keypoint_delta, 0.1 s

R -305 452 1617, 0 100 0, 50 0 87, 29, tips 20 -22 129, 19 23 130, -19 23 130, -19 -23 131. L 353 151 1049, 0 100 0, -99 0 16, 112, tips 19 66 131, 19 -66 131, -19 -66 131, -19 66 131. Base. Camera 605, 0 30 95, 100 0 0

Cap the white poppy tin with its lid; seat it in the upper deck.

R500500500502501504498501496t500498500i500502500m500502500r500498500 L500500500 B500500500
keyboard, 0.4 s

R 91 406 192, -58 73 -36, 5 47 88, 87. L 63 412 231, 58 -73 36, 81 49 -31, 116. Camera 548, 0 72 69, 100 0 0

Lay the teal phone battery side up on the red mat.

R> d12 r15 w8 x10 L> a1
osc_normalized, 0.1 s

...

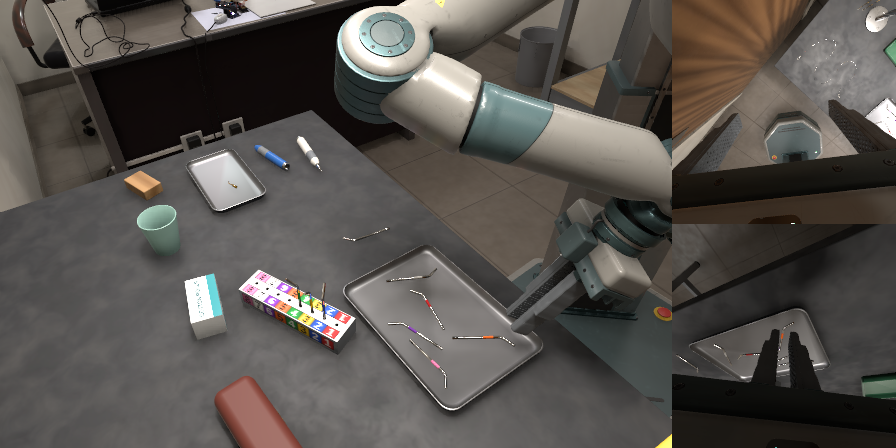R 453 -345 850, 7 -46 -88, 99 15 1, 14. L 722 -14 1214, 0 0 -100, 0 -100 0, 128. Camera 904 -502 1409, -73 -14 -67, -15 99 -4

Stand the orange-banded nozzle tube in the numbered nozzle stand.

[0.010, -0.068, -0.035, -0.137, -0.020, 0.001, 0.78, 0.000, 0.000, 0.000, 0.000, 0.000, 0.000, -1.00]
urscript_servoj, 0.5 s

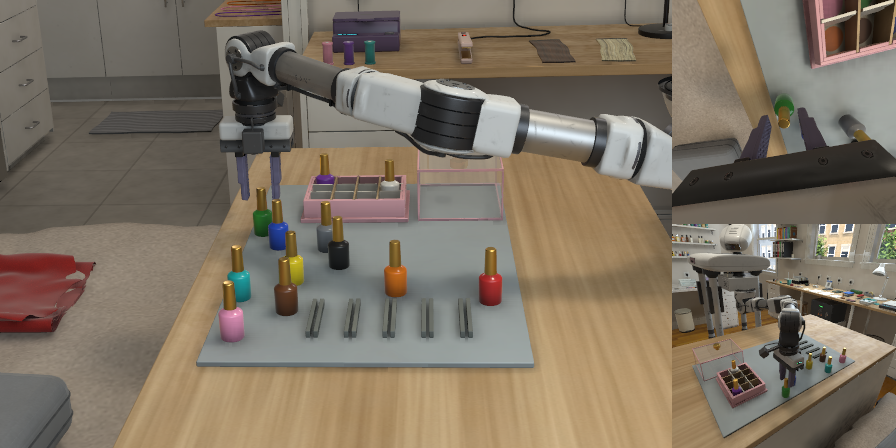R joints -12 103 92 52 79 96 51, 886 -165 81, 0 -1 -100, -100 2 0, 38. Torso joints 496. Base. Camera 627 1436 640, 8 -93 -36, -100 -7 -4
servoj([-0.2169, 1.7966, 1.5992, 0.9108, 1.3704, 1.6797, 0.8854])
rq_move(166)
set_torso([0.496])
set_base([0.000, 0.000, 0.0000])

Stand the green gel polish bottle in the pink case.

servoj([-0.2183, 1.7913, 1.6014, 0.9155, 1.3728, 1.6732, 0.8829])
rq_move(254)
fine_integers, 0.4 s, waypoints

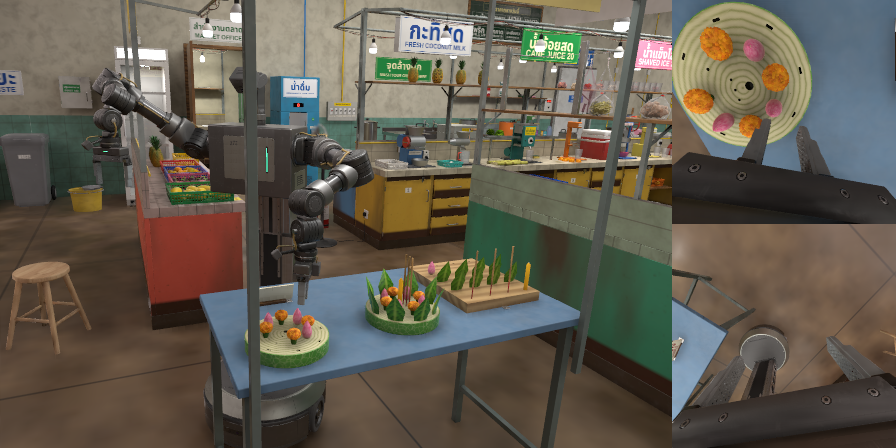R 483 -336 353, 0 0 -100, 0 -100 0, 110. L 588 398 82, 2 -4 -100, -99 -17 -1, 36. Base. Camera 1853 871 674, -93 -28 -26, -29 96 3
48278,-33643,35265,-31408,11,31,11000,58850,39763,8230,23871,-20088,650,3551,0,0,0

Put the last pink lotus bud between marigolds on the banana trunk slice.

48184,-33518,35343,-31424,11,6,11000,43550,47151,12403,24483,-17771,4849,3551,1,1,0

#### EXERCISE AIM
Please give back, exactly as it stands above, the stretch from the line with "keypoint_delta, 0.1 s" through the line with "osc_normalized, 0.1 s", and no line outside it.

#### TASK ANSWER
keypoint_delta, 0.1 s

R -305 452 1617, 0 100 0, 50 0 87, 29, tips 20 -22 129, 19 23 130, -19 23 130, -19 -23 131. L 353 151 1049, 0 100 0, -99 0 16, 112, tips 19 66 131, 19 -66 131, -19 -66 131, -19 66 131. Base. Camera 605, 0 30 95, 100 0 0

Cap the white poppy tin with its lid; seat it in the upper deck.

R500500500502501504498501496t500498500i500502500m500502500r500498500 L500500500 B500500500
keyboard, 0.4 s

R 91 406 192, -58 73 -36, 5 47 88, 87. L 63 412 231, 58 -73 36, 81 49 -31, 116. Camera 548, 0 72 69, 100 0 0

Lay the teal phone battery side up on the red mat.

R> d12 r15 w8 x10 L> a1
osc_normalized, 0.1 s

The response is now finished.